IDH brasileiro melhora, mas país segue entre os mais desiguais, diz ONU
IDH brasileiro melhora, mas país segue entre os mais desiguais, diz ONU
O Índice de Desenvolvimento Humano (IDH) do Brasil melhorou de 2006 para 2007, mas o país segue na 75ª posição do ranking anual do Pnud (Programa das Nações Unidas para o Desenvolvimento).
De acordo com o documento divulgado nesta segunda-feira (5), apesar dos avanços recentes os brasileiros vivem em uma das 10 nações mais desiguais do mundo, com vantagem apenas em relação a Namíbia, Ilhas Comores, Botsuana, Haiti, Angola, Colômbia, Bolívia, África do Sul e Honduras.
Os números de educação e saúde também melhoraram no Brasil, aponta o relatório, que voltou a indicar a Noruega como o mais alto IDH do planeta. No país europeu, os 10% mais ricos concentram 23% da riqueza e os 10% mais pobres respondem por 4%. No Brasil os 10% mais ricos têm 43% da riqueza nacional, enquanto os 10% mais pobres, apenas 1%.
O IDH é uma medida que varia de 0 a 1 e para mensurar o desenvolvimento humano dos 182 países levando-se em conta os dados de saúde, educação e PIB per capita. Antes em 0,808, o número do Brasil passou a ser de 0,813. Números acima de 0,800 são de alto desenvolvimento humano e acima de 0,900 ficam os de IDH considerado muito alto.
Nesse grupo de 38 países mais desenvolvidos segundo esse critério figuram Noruega (0,971), Austrália (0,970) e Islândia (0,969). Os piores do ranking são Níger (0,340), Afeganistão (0,352) e Serra Leoa (0,365).

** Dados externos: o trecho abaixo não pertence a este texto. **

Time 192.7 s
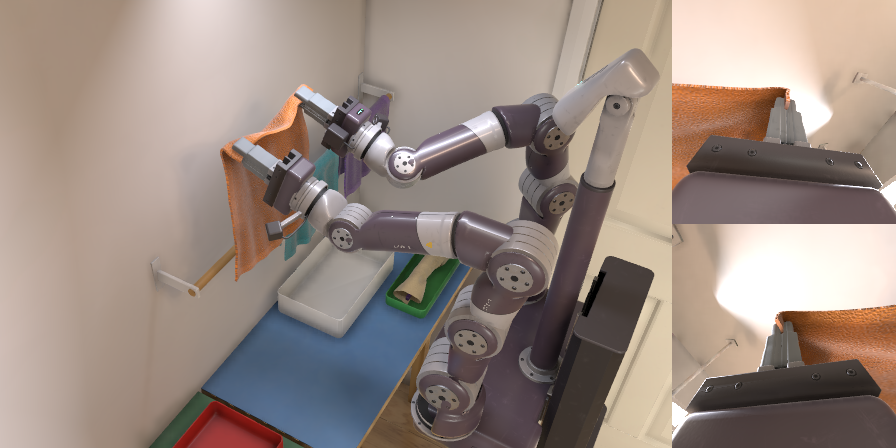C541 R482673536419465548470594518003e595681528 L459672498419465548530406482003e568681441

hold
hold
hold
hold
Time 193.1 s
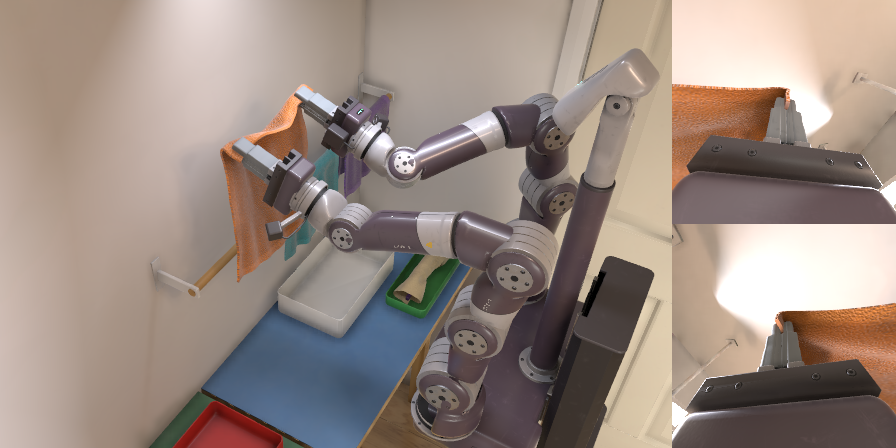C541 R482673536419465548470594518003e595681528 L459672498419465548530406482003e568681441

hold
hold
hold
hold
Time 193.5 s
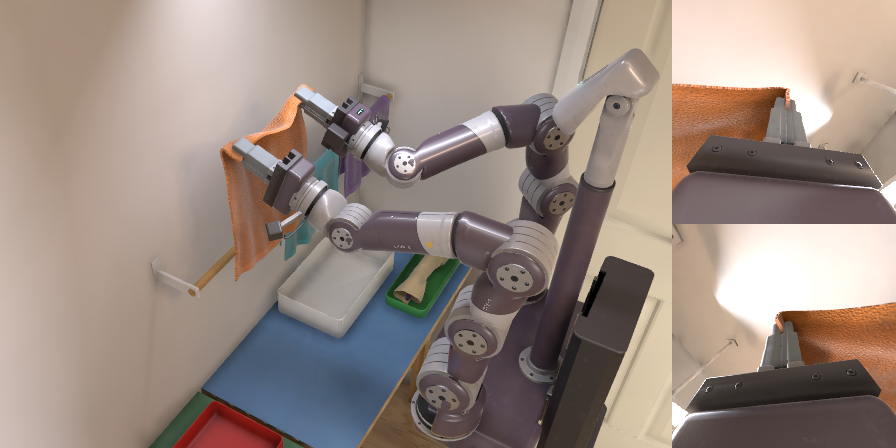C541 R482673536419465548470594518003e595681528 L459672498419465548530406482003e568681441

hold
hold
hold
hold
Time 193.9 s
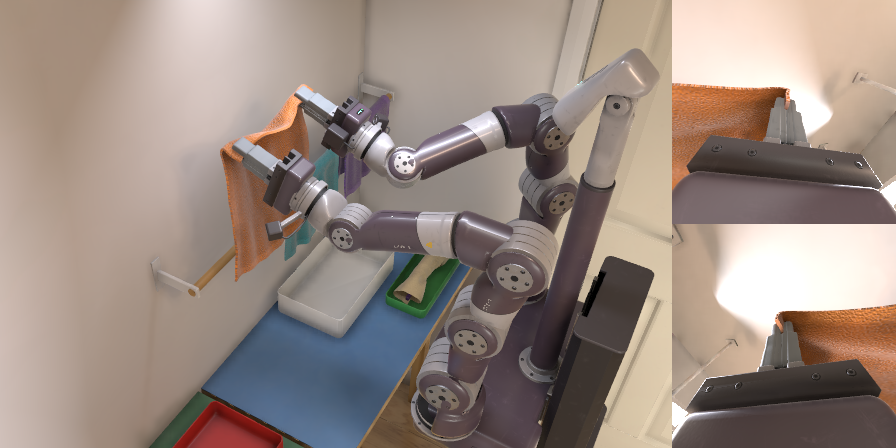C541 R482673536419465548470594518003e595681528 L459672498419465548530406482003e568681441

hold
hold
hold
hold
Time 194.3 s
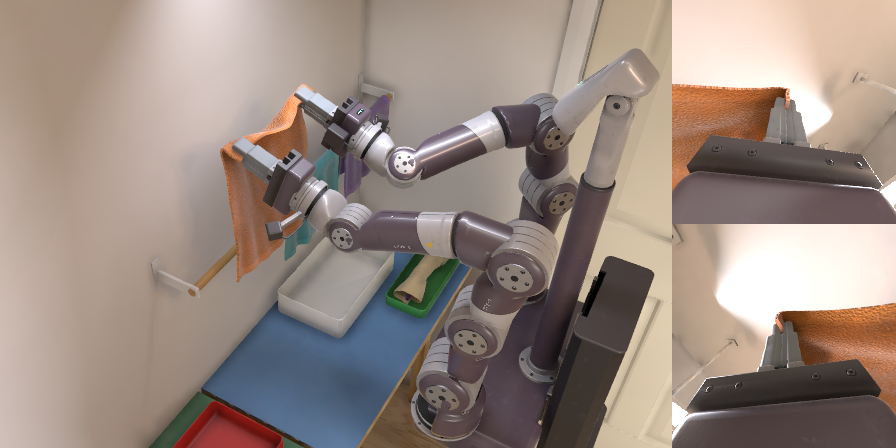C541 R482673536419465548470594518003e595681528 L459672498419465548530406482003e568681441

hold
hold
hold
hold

Alison Kennedy, chefe da equipe de estatística do IDH, avalia que a crise econômica global não deve ter efeito muito grande sobre o próximo levantamento: “O PIB per capita de muitos países pode ter sido bastante afetado, mas os indicadores de saúde e educação não reagem tão rapidamente a crises, o que poderá fazer com que a oscilação não seja tão significativa”, declarou.